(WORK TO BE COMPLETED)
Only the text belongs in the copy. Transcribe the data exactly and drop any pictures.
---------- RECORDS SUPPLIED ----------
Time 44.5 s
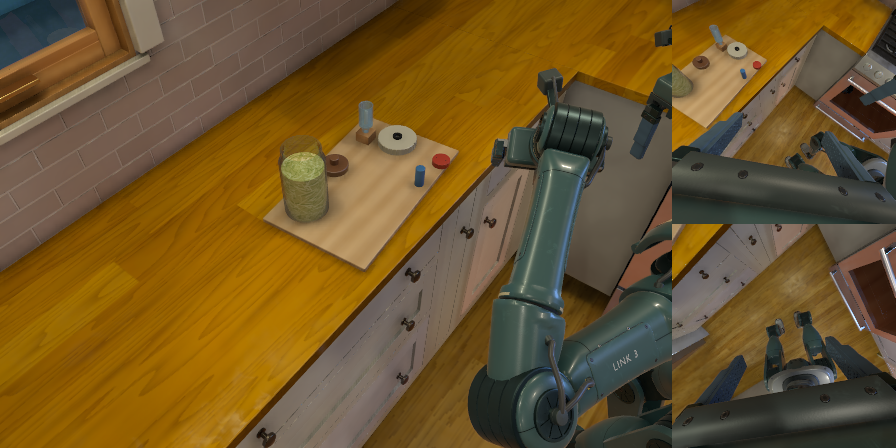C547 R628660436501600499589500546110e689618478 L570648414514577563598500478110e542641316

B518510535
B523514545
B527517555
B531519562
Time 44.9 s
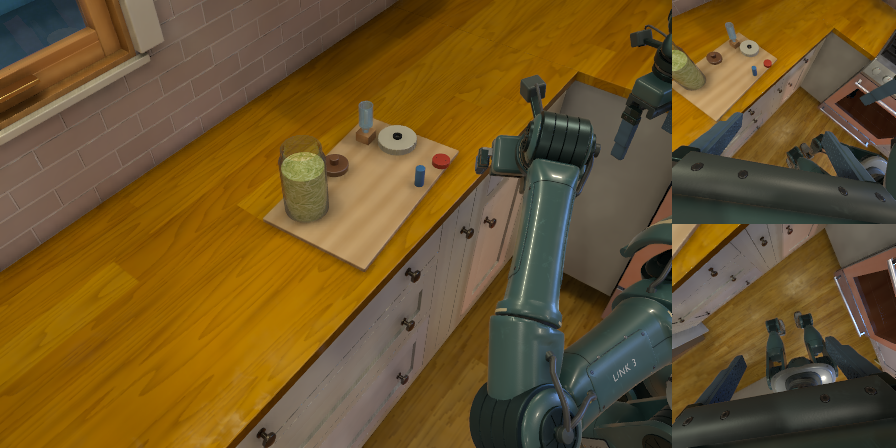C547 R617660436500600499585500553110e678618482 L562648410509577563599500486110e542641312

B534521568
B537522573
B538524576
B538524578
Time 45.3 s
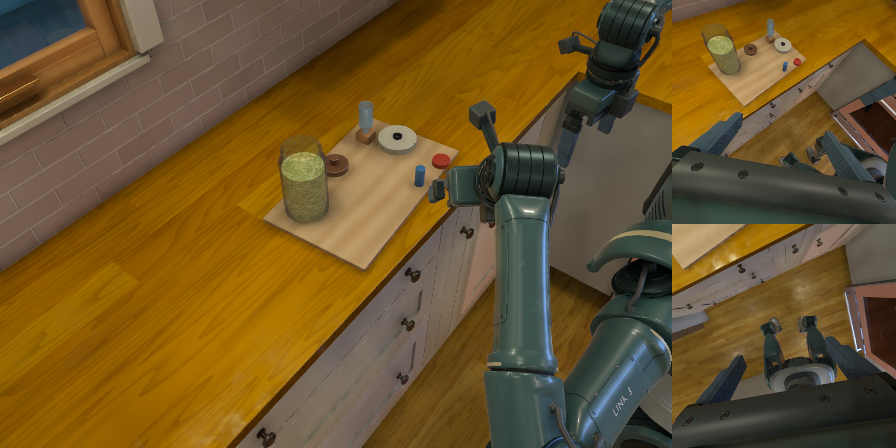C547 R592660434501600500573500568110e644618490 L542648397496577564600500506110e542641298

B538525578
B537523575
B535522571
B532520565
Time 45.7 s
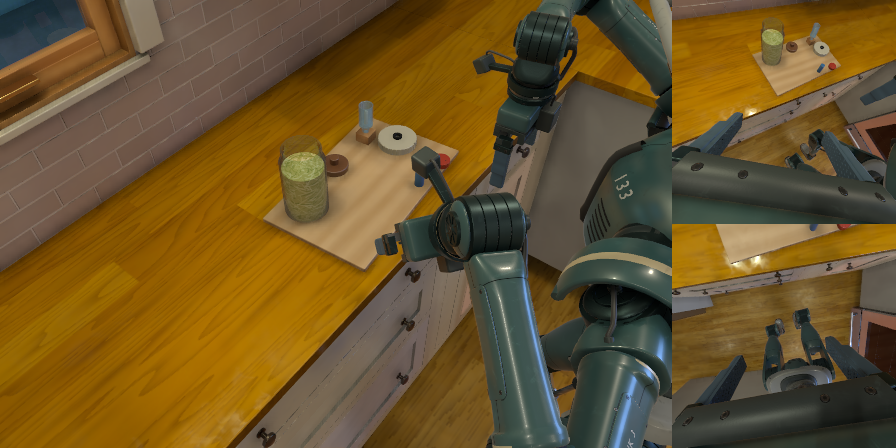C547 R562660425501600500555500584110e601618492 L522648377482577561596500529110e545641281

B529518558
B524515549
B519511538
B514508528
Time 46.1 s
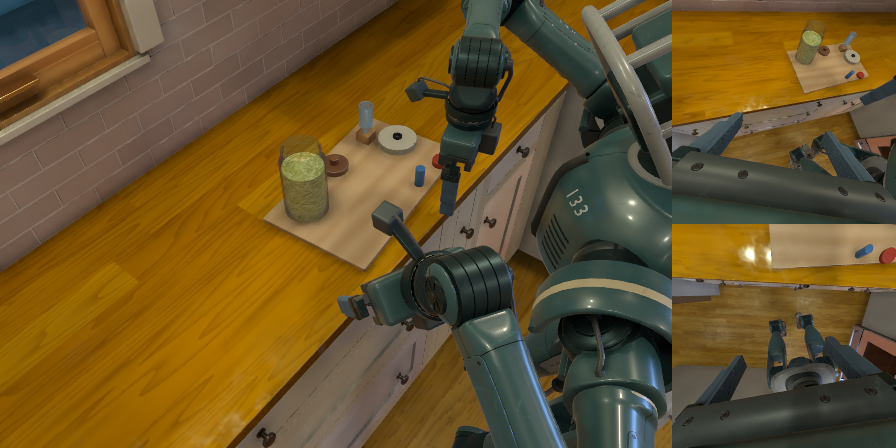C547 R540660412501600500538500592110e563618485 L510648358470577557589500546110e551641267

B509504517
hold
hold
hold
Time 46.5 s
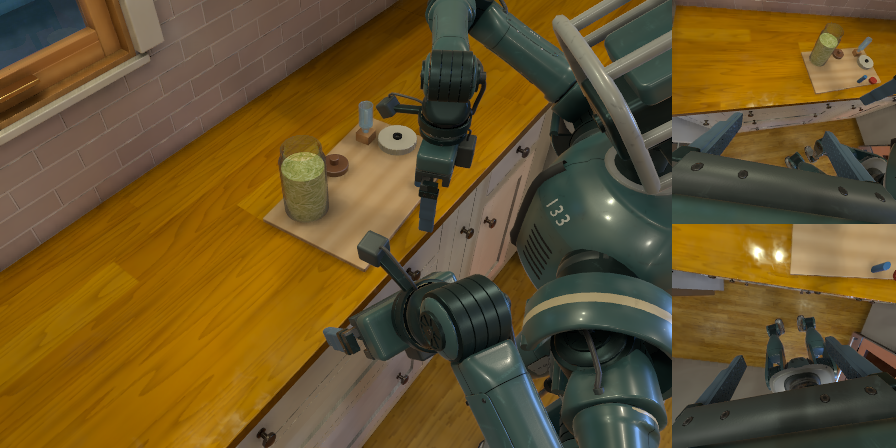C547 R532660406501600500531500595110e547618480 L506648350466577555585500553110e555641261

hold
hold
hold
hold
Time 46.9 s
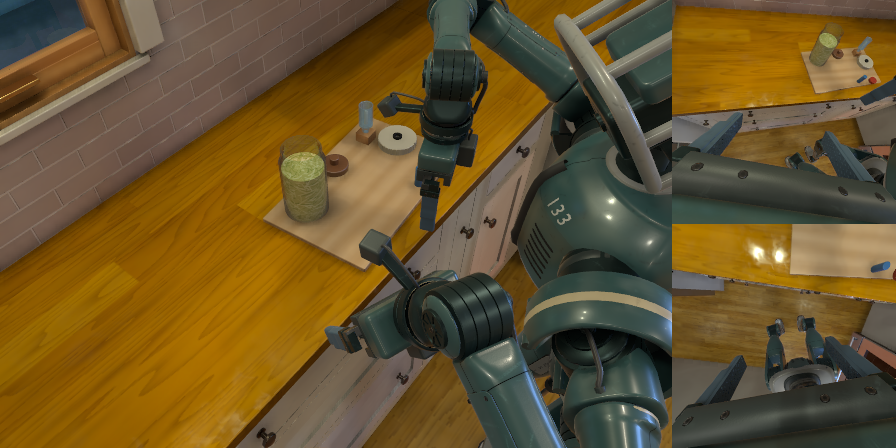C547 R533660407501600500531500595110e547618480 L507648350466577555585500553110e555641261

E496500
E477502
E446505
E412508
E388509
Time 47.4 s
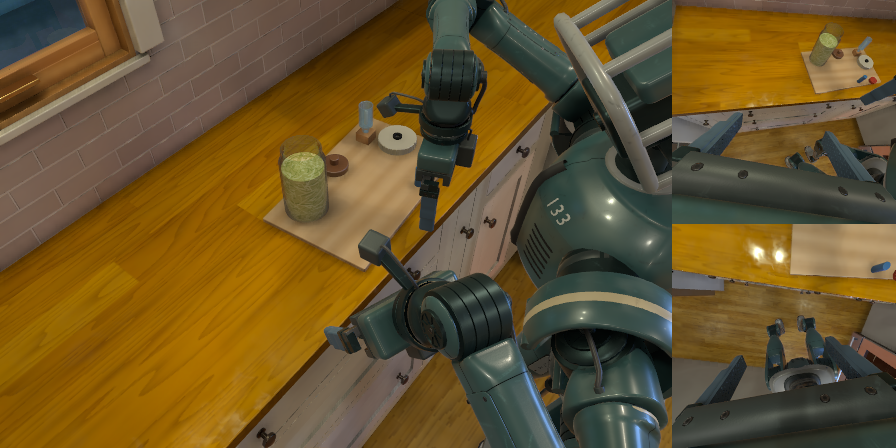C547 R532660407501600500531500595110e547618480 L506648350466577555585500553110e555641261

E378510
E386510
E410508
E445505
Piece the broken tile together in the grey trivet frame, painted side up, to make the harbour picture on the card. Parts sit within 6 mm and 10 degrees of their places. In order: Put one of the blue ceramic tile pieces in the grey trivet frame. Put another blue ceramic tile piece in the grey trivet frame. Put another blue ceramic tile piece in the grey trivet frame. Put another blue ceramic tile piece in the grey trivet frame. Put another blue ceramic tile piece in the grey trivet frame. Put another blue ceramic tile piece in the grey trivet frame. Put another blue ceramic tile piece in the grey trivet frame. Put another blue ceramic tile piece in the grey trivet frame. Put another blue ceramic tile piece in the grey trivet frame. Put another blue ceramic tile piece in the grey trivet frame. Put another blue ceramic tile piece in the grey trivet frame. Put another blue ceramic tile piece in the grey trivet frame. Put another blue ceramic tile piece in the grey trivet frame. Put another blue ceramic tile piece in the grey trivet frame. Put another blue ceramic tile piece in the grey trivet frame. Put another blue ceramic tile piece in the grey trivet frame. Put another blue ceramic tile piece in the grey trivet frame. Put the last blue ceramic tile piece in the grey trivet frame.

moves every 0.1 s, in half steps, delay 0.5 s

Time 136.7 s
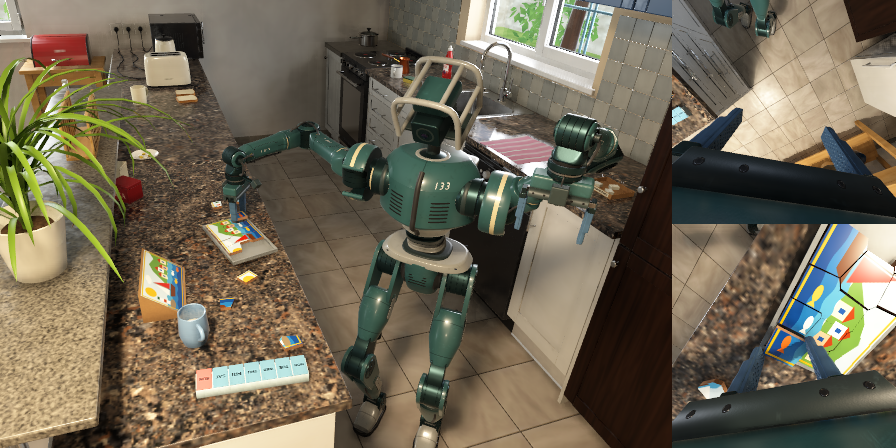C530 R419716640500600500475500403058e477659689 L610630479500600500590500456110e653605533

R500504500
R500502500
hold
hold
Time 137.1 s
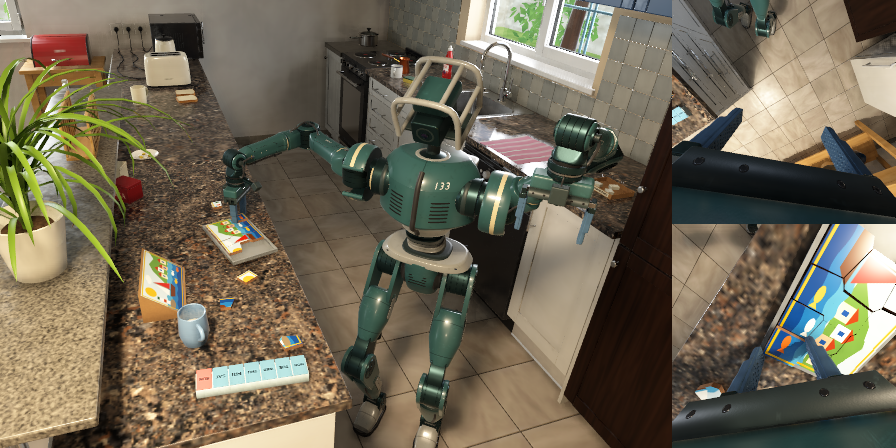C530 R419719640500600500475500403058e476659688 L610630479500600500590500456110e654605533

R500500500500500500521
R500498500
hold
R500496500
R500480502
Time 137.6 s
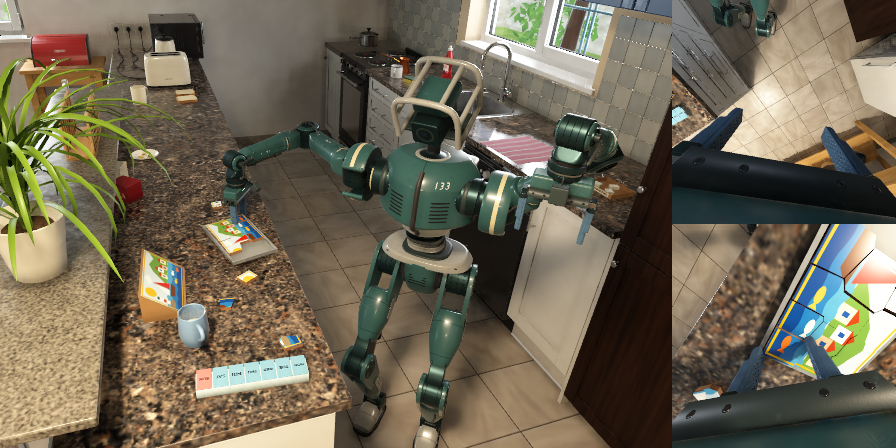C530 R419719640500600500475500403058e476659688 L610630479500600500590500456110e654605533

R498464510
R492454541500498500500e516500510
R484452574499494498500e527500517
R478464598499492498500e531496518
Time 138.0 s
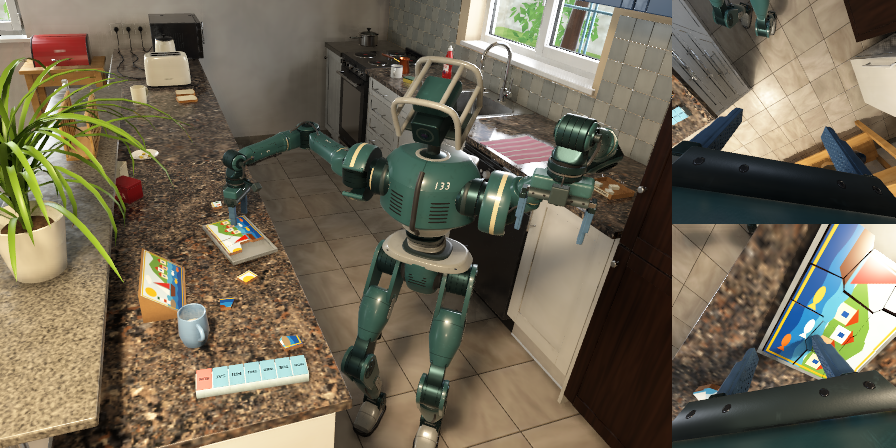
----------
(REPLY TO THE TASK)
Time 44.5 s
C547 R628660436501600499589500546110e689618478 L570648414514577563598500478110e542641316

B518510535
B523514545
B527517555
B531519562
Time 44.9 s
C547 R617660436500600499585500553110e678618482 L562648410509577563599500486110e542641312

B534521568
B537522573
B538524576
B538524578
Time 45.3 s
C547 R592660434501600500573500568110e644618490 L542648397496577564600500506110e542641298

B538525578
B537523575
B535522571
B532520565
Time 45.7 s
C547 R562660425501600500555500584110e601618492 L522648377482577561596500529110e545641281

B529518558
B524515549
B519511538
B514508528
Time 46.1 s
C547 R540660412501600500538500592110e563618485 L510648358470577557589500546110e551641267

B509504517
hold
hold
hold
Time 46.5 s
C547 R532660406501600500531500595110e547618480 L506648350466577555585500553110e555641261

hold
hold
hold
hold
Time 46.9 s
C547 R533660407501600500531500595110e547618480 L507648350466577555585500553110e555641261

E496500
E477502
E446505
E412508
E388509
Time 47.4 s
C547 R532660407501600500531500595110e547618480 L506648350466577555585500553110e555641261

E378510
E386510
E410508
E445505
Piece the broken tile together in the grey trivet frame, painted side up, to make the harbour picture on the card. Parts sit within 6 mm and 10 degrees of their places. In order: Put one of the blue ceramic tile pieces in the grey trivet frame. Put another blue ceramic tile piece in the grey trivet frame. Put another blue ceramic tile piece in the grey trivet frame. Put another blue ceramic tile piece in the grey trivet frame. Put another blue ceramic tile piece in the grey trivet frame. Put another blue ceramic tile piece in the grey trivet frame. Put another blue ceramic tile piece in the grey trivet frame. Put another blue ceramic tile piece in the grey trivet frame. Put another blue ceramic tile piece in the grey trivet frame. Put another blue ceramic tile piece in the grey trivet frame. Put another blue ceramic tile piece in the grey trivet frame. Put another blue ceramic tile piece in the grey trivet frame. Put another blue ceramic tile piece in the grey trivet frame. Put another blue ceramic tile piece in the grey trivet frame. Put another blue ceramic tile piece in the grey trivet frame. Put another blue ceramic tile piece in the grey trivet frame. Put another blue ceramic tile piece in the grey trivet frame. Put the last blue ceramic tile piece in the grey trivet frame.

moves every 0.1 s, in half steps, delay 0.5 s

Time 136.7 s
C530 R419716640500600500475500403058e477659689 L610630479500600500590500456110e653605533

R500504500
R500502500
hold
hold
Time 137.1 s
C530 R419719640500600500475500403058e476659688 L610630479500600500590500456110e654605533

R500500500500500500521
R500498500
hold
R500496500
R500480502
Time 137.6 s
C530 R419719640500600500475500403058e476659688 L610630479500600500590500456110e654605533

R498464510
R492454541500498500500e516500510
R484452574499494498500e527500517
R478464598499492498500e531496518
Time 138.0 s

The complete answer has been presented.